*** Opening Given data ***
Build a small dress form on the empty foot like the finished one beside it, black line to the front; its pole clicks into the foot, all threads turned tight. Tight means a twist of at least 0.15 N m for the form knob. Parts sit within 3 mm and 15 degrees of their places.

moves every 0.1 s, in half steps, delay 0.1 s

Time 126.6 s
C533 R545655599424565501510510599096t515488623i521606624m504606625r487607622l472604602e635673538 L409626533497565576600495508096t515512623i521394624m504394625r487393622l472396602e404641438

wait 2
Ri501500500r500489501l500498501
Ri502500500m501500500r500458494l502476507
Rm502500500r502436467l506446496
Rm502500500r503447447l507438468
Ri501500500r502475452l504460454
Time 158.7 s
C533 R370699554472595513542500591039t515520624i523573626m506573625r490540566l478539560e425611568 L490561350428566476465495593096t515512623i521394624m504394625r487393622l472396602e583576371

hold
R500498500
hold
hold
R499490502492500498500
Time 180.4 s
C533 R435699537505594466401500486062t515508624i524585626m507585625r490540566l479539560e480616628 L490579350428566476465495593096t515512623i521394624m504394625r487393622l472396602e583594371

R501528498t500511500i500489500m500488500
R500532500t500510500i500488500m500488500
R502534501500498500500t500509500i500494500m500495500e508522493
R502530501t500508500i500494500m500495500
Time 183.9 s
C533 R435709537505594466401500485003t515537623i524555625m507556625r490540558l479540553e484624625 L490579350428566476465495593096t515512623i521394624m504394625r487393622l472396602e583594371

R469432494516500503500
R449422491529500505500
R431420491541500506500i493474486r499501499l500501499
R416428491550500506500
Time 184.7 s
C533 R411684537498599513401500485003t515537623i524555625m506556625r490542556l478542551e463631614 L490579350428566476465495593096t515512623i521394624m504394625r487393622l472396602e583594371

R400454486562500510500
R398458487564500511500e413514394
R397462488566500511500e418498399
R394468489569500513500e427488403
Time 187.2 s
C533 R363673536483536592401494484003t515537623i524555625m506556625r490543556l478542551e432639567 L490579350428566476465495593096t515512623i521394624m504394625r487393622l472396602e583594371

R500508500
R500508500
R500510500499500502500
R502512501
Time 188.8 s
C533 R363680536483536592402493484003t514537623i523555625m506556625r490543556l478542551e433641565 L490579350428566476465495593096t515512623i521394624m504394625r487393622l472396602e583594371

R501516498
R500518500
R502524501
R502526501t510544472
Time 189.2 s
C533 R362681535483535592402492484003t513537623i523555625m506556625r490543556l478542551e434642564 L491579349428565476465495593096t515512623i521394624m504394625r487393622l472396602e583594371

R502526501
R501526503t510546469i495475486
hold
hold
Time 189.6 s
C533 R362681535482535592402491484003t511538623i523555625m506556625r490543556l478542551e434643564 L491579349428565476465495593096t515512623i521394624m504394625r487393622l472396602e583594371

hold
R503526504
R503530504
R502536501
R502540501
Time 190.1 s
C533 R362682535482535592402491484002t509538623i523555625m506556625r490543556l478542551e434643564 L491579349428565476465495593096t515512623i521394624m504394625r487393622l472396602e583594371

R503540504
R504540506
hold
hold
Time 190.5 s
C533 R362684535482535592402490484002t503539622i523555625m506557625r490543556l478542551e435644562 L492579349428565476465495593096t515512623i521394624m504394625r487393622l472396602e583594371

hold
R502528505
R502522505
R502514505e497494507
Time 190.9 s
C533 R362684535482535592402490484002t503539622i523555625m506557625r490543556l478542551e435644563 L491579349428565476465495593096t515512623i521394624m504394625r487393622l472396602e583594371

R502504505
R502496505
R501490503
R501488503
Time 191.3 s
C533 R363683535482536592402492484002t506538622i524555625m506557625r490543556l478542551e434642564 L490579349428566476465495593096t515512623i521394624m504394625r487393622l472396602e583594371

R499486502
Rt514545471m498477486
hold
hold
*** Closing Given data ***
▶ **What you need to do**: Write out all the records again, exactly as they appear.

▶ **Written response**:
Build a small dress form on the empty foot like the finished one beside it, black line to the front; its pole clicks into the foot, all threads turned tight. Tight means a twist of at least 0.15 N m for the form knob. Parts sit within 3 mm and 15 degrees of their places.

moves every 0.1 s, in half steps, delay 0.1 s

Time 126.6 s
C533 R545655599424565501510510599096t515488623i521606624m504606625r487607622l472604602e635673538 L409626533497565576600495508096t515512623i521394624m504394625r487393622l472396602e404641438

wait 2
Ri501500500r500489501l500498501
Ri502500500m501500500r500458494l502476507
Rm502500500r502436467l506446496
Rm502500500r503447447l507438468
Ri501500500r502475452l504460454
Time 158.7 s
C533 R370699554472595513542500591039t515520624i523573626m506573625r490540566l478539560e425611568 L490561350428566476465495593096t515512623i521394624m504394625r487393622l472396602e583576371

hold
R500498500
hold
hold
R499490502492500498500
Time 180.4 s
C533 R435699537505594466401500486062t515508624i524585626m507585625r490540566l479539560e480616628 L490579350428566476465495593096t515512623i521394624m504394625r487393622l472396602e583594371

R501528498t500511500i500489500m500488500
R500532500t500510500i500488500m500488500
R502534501500498500500t500509500i500494500m500495500e508522493
R502530501t500508500i500494500m500495500
Time 183.9 s
C533 R435709537505594466401500485003t515537623i524555625m507556625r490540558l479540553e484624625 L490579350428566476465495593096t515512623i521394624m504394625r487393622l472396602e583594371

R469432494516500503500
R449422491529500505500
R431420491541500506500i493474486r499501499l500501499
R416428491550500506500
Time 184.7 s
C533 R411684537498599513401500485003t515537623i524555625m506556625r490542556l478542551e463631614 L490579350428566476465495593096t515512623i521394624m504394625r487393622l472396602e583594371

R400454486562500510500
R398458487564500511500e413514394
R397462488566500511500e418498399
R394468489569500513500e427488403
Time 187.2 s
C533 R363673536483536592401494484003t515537623i524555625m506556625r490543556l478542551e432639567 L490579350428566476465495593096t515512623i521394624m504394625r487393622l472396602e583594371

R500508500
R500508500
R500510500499500502500
R502512501
Time 188.8 s
C533 R363680536483536592402493484003t514537623i523555625m506556625r490543556l478542551e433641565 L490579350428566476465495593096t515512623i521394624m504394625r487393622l472396602e583594371

R501516498
R500518500
R502524501
R502526501t510544472
Time 189.2 s
C533 R362681535483535592402492484003t513537623i523555625m506556625r490543556l478542551e434642564 L491579349428565476465495593096t515512623i521394624m504394625r487393622l472396602e583594371

R502526501
R501526503t510546469i495475486
hold
hold
Time 189.6 s
C533 R362681535482535592402491484003t511538623i523555625m506556625r490543556l478542551e434643564 L491579349428565476465495593096t515512623i521394624m504394625r487393622l472396602e583594371

hold
R503526504
R503530504
R502536501
R502540501
Time 190.1 s
C533 R362682535482535592402491484002t509538623i523555625m506556625r490543556l478542551e434643564 L491579349428565476465495593096t515512623i521394624m504394625r487393622l472396602e583594371

R503540504
R504540506
hold
hold
Time 190.5 s
C533 R362684535482535592402490484002t503539622i523555625m506557625r490543556l478542551e435644562 L492579349428565476465495593096t515512623i521394624m504394625r487393622l472396602e583594371

hold
R502528505
R502522505
R502514505e497494507
Time 190.9 s
C533 R362684535482535592402490484002t503539622i523555625m506557625r490543556l478542551e435644563 L491579349428565476465495593096t515512623i521394624m504394625r487393622l472396602e583594371

R502504505
R502496505
R501490503
R501488503
Time 191.3 s
C533 R363683535482536592402492484002t506538622i524555625m506557625r490543556l478542551e434642564 L490579349428566476465495593096t515512623i521394624m504394625r487393622l472396602e583594371

R499486502
Rt514545471m498477486
hold
hold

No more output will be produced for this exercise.